Development of prediction method for mold sticking breakout based on density-based spatial clustering of applications with noise and dynamic time warping

As the core component of continuous casting machines, complex behaviors of fluid flow, heat transfer, mass transfer, and solidification occurring inside the mold are the key factors affecting the slabs quality. Breakout is one of the most catastrophic accidents in continuous casting process, which brings severe impacts on personal security, smooth producing, slab quality, and caster equipment. In particular, with the development of the high-speed casting technology, quality defects and sticking breakouts caused by high-load emerge frequently and missing or false alarms for online prediction of breakout occasionally occur.

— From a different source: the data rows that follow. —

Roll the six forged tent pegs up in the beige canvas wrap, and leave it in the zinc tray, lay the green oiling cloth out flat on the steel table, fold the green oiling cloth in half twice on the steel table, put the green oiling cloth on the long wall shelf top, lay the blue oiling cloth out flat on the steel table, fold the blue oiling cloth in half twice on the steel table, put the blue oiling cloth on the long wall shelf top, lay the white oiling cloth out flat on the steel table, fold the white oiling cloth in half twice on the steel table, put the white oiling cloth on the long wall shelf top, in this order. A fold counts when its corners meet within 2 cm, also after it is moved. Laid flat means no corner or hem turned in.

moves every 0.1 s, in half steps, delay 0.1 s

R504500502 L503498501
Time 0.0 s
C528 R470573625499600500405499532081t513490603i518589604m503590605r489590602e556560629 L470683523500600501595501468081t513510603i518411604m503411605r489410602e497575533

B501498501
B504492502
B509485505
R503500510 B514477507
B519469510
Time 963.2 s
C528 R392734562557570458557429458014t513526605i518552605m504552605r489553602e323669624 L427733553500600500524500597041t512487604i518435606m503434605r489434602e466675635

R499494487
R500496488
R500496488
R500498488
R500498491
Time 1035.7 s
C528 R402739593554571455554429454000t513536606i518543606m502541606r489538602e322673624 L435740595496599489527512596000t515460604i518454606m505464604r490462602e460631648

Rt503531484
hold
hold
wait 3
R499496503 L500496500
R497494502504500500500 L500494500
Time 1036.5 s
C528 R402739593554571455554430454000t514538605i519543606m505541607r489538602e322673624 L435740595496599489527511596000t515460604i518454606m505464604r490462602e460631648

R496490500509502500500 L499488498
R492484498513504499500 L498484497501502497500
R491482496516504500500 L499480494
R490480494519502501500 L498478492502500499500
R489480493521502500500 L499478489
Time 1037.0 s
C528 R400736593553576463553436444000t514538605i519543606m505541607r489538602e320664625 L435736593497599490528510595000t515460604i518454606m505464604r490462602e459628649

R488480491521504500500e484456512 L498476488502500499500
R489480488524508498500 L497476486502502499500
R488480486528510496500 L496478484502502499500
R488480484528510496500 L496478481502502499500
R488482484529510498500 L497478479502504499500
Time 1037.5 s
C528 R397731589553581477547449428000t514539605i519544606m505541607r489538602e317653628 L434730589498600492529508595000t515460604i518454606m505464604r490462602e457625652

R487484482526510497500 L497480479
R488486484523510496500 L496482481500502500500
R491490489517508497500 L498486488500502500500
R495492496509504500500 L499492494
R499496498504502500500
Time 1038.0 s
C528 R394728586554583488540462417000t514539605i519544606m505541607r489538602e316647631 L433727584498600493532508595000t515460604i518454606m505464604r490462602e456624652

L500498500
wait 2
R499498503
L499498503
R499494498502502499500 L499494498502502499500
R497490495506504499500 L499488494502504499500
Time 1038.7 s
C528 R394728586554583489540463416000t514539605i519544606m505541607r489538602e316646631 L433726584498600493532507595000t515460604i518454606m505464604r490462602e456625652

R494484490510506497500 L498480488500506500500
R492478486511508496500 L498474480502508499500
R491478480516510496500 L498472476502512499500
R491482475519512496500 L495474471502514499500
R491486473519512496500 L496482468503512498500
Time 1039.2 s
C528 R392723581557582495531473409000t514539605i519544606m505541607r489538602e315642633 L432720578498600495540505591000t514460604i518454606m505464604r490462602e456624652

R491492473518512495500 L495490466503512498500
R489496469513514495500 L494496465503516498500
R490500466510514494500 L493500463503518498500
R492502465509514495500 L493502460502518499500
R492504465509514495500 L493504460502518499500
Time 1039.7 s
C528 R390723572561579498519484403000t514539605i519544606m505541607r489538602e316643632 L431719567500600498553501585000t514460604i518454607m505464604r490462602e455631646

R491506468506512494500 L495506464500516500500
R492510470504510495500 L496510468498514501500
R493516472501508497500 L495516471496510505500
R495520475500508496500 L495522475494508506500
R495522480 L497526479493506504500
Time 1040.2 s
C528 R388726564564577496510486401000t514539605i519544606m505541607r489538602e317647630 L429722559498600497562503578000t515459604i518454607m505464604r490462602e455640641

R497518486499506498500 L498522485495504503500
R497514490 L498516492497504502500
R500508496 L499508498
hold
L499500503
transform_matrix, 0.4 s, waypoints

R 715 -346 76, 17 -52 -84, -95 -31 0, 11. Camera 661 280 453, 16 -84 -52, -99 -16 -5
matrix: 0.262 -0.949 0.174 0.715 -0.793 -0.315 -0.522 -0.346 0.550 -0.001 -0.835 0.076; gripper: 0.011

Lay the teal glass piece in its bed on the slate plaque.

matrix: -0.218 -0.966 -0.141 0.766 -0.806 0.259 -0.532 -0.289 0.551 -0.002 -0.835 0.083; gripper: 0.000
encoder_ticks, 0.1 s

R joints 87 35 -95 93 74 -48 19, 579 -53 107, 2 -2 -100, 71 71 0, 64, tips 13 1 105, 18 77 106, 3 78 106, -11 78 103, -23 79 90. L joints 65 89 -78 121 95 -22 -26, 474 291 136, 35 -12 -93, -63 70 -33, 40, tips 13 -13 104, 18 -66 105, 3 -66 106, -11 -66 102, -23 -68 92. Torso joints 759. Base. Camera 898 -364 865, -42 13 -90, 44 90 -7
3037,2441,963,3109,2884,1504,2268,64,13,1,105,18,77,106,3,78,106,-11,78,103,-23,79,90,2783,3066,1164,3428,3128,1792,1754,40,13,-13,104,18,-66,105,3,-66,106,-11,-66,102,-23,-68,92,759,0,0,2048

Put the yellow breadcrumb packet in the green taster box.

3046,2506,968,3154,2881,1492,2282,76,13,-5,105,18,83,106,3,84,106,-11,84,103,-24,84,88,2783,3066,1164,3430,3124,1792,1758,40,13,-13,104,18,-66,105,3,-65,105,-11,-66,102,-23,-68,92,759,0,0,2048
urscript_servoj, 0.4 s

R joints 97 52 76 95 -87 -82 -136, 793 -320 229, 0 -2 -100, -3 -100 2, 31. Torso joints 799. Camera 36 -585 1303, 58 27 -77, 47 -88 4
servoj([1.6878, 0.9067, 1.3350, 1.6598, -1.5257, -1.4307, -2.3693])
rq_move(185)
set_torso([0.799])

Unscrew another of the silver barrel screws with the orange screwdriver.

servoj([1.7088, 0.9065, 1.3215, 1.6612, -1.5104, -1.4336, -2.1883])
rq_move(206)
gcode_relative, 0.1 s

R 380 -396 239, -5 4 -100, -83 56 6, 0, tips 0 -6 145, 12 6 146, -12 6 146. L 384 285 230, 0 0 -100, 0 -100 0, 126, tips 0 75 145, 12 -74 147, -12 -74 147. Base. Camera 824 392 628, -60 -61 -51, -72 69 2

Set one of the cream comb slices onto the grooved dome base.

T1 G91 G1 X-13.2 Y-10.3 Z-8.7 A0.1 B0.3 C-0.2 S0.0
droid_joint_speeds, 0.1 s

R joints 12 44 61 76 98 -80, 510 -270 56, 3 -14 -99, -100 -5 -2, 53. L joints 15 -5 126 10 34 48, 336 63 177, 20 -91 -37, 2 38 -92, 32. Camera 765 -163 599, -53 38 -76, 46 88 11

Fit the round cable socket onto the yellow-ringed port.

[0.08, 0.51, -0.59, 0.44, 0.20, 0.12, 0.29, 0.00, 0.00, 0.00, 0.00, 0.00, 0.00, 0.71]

Thus, accurate identification and prediction for the mold breakout is a top priority for online processing control. Considering the typical temperature characteristics of “time lag” and “space inversion” during a breakout, this paper introduced the concepts of dynamic time warping (DTW) and density-based spatial clustering of applications with noise (DBSCAN) in machine learning. On the basis of collecting and distinguishing the typical change modes of mold temperature, an integrated novel method for predicting breakout was developed. The proposed method applied DTW to measure the similarity of mold thermocouple temperature under different casting speeds, steel grades, and other operating conditions, while DBSCAN was used to cluster and separate the temperature samples between normal casting status and sticking breakout. On the basis of the above mentioned method, the results show that the mold sticking breakout can be effectively detected and predicted. Compared with the traditional method based on logical judgment and artificial neural network, the clustering-based breakout prediction method does not require manual setting of thresholds or parameters. According to the common rule of temperature variation in historical samples of breakout, the typical characteristics of temperature in time and space can be extracted and fused, and the breakout can be accurately distinguished and predicted, which shows good self-adaptability and robustness.